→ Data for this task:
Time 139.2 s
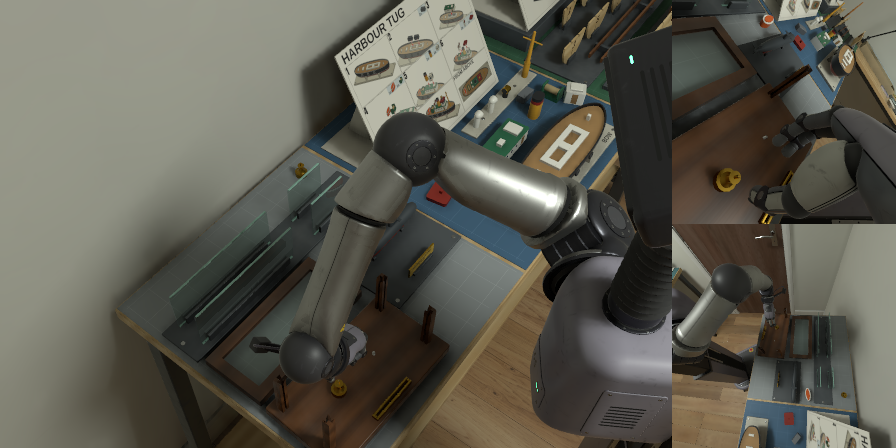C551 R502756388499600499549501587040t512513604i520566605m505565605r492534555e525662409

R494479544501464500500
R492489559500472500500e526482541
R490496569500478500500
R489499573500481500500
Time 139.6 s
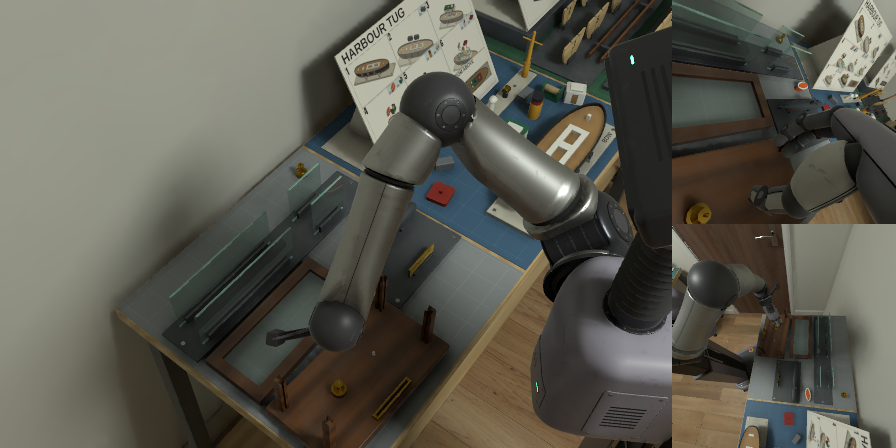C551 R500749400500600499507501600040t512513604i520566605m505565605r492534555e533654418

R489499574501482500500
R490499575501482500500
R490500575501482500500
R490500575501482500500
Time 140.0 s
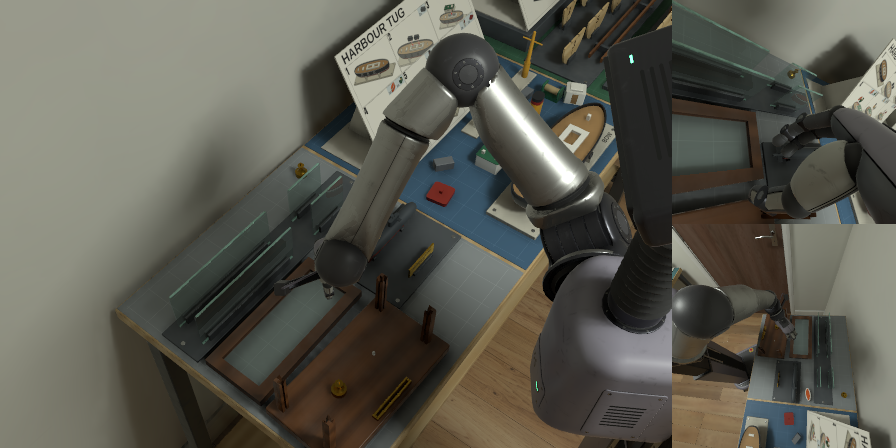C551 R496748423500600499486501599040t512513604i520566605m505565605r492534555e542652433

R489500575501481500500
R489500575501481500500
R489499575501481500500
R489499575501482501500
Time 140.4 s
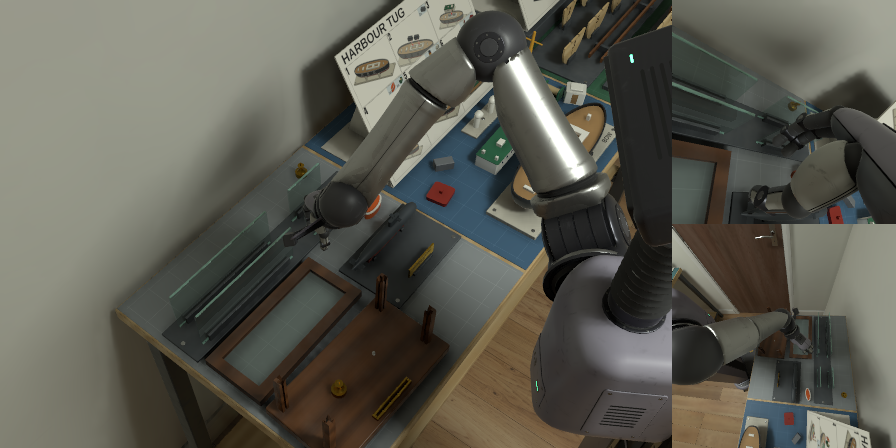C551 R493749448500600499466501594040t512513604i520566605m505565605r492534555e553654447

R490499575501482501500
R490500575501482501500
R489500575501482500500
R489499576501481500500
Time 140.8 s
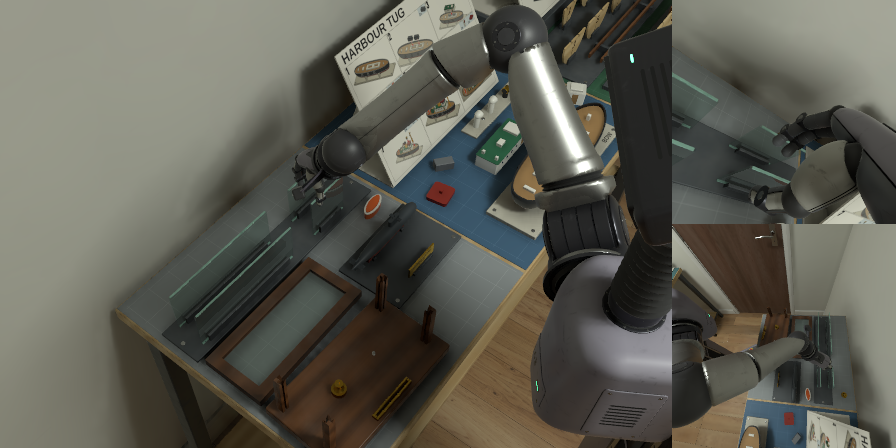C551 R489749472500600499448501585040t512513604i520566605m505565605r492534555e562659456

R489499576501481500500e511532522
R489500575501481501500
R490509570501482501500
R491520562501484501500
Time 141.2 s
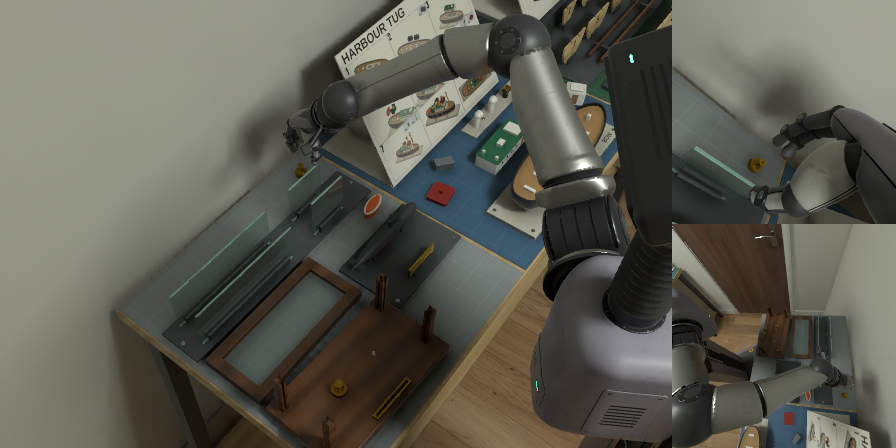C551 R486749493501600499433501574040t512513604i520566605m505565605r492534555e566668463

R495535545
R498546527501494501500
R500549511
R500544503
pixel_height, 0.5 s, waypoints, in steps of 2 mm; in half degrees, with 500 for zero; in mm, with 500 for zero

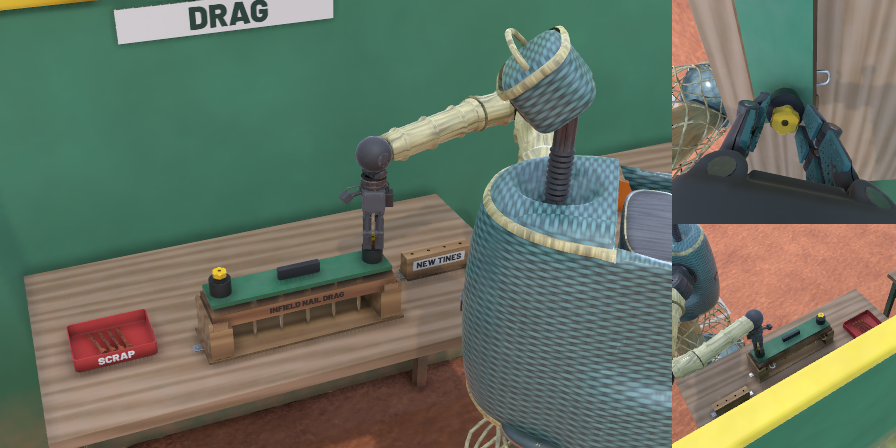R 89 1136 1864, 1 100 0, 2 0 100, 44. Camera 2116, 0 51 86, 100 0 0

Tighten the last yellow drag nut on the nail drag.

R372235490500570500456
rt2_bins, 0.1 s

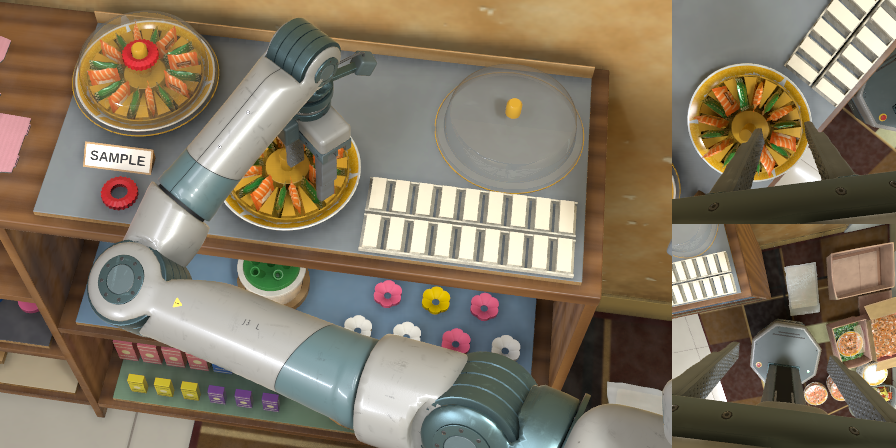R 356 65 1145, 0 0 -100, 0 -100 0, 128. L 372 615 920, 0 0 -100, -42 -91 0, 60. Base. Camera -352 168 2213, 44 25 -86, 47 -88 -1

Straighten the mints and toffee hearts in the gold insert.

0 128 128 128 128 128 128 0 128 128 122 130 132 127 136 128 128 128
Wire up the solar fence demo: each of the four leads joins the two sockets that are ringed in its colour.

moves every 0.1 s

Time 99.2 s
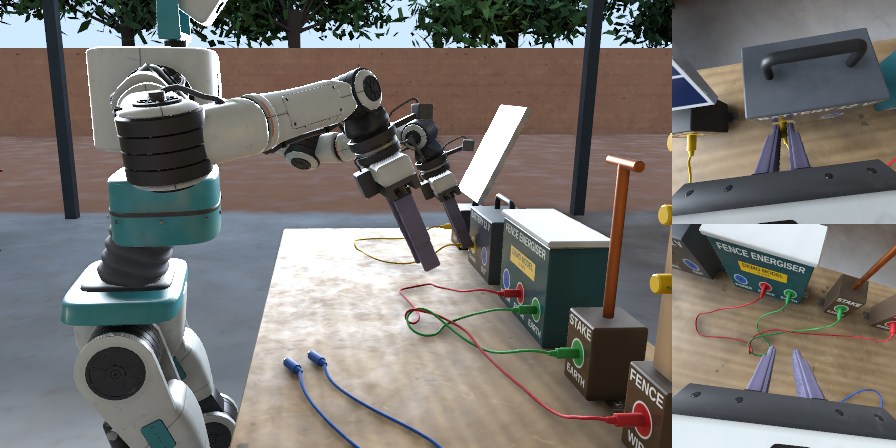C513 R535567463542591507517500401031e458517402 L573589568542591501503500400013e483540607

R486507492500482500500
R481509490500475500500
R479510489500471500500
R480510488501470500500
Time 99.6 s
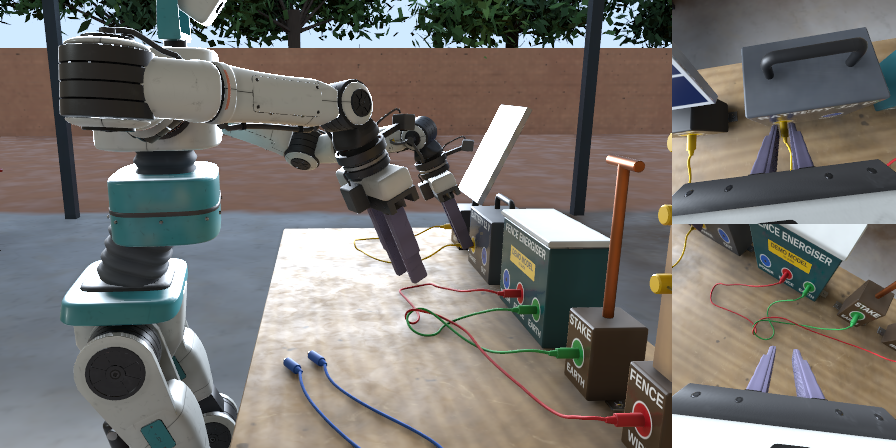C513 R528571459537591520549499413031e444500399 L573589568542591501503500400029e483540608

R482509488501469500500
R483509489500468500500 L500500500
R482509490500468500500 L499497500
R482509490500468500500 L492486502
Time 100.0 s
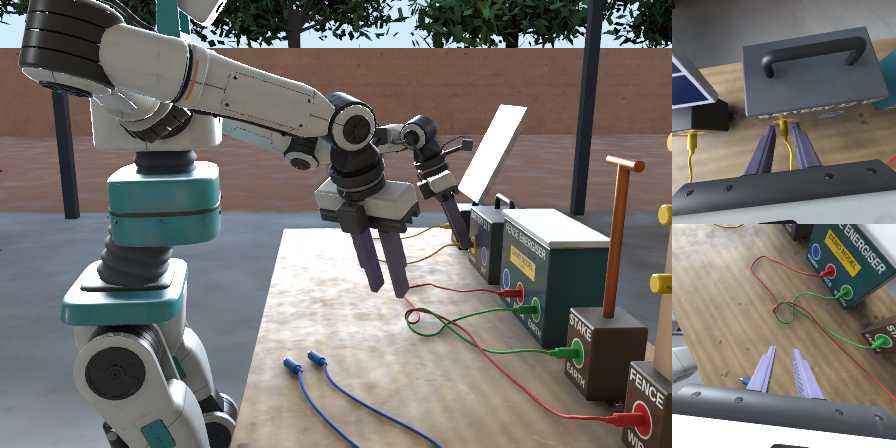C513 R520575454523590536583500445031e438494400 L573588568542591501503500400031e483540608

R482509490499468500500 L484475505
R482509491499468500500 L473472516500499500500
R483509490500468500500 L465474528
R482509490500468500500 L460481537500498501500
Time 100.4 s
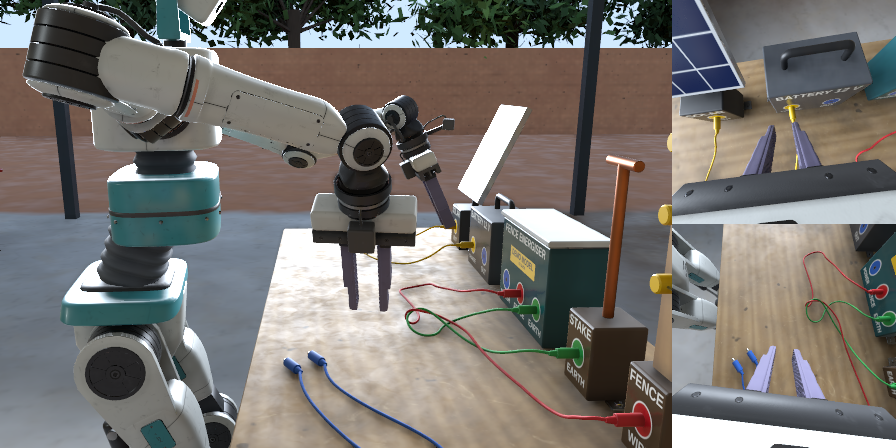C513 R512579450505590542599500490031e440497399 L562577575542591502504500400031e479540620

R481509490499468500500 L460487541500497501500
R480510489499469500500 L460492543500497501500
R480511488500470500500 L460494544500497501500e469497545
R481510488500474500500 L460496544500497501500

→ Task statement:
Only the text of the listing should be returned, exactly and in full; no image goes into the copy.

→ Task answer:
Time 139.2 s
C551 R502756388499600499549501587040t512513604i520566605m505565605r492534555e525662409

R494479544501464500500
R492489559500472500500e526482541
R490496569500478500500
R489499573500481500500
Time 139.6 s
C551 R500749400500600499507501600040t512513604i520566605m505565605r492534555e533654418

R489499574501482500500
R490499575501482500500
R490500575501482500500
R490500575501482500500
Time 140.0 s
C551 R496748423500600499486501599040t512513604i520566605m505565605r492534555e542652433

R489500575501481500500
R489500575501481500500
R489499575501481500500
R489499575501482501500
Time 140.4 s
C551 R493749448500600499466501594040t512513604i520566605m505565605r492534555e553654447

R490499575501482501500
R490500575501482501500
R489500575501482500500
R489499576501481500500
Time 140.8 s
C551 R489749472500600499448501585040t512513604i520566605m505565605r492534555e562659456

R489499576501481500500e511532522
R489500575501481501500
R490509570501482501500
R491520562501484501500
Time 141.2 s
C551 R486749493501600499433501574040t512513604i520566605m505565605r492534555e566668463

R495535545
R498546527501494501500
R500549511
R500544503
pixel_height, 0.5 s, waypoints, in steps of 2 mm; in half degrees, with 500 for zero; in mm, with 500 for zero

R 89 1136 1864, 1 100 0, 2 0 100, 44. Camera 2116, 0 51 86, 100 0 0

Tighten the last yellow drag nut on the nail drag.

R372235490500570500456
rt2_bins, 0.1 s

R 356 65 1145, 0 0 -100, 0 -100 0, 128. L 372 615 920, 0 0 -100, -42 -91 0, 60. Base. Camera -352 168 2213, 44 25 -86, 47 -88 -1

Straighten the mints and toffee hearts in the gold insert.

0 128 128 128 128 128 128 0 128 128 122 130 132 127 136 128 128 128
Wire up the solar fence demo: each of the four leads joins the two sockets that are ringed in its colour.

moves every 0.1 s

Time 99.2 s
C513 R535567463542591507517500401031e458517402 L573589568542591501503500400013e483540607

R486507492500482500500
R481509490500475500500
R479510489500471500500
R480510488501470500500
Time 99.6 s
C513 R528571459537591520549499413031e444500399 L573589568542591501503500400029e483540608

R482509488501469500500
R483509489500468500500 L500500500
R482509490500468500500 L499497500
R482509490500468500500 L492486502
Time 100.0 s
C513 R520575454523590536583500445031e438494400 L573588568542591501503500400031e483540608

R482509490499468500500 L484475505
R482509491499468500500 L473472516500499500500
R483509490500468500500 L465474528
R482509490500468500500 L460481537500498501500
Time 100.4 s
C513 R512579450505590542599500490031e440497399 L562577575542591502504500400031e479540620

R481509490499468500500 L460487541500497501500
R480510489499469500500 L460492543500497501500
R480511488500470500500 L460494544500497501500e469497545
R481510488500474500500 L460496544500497501500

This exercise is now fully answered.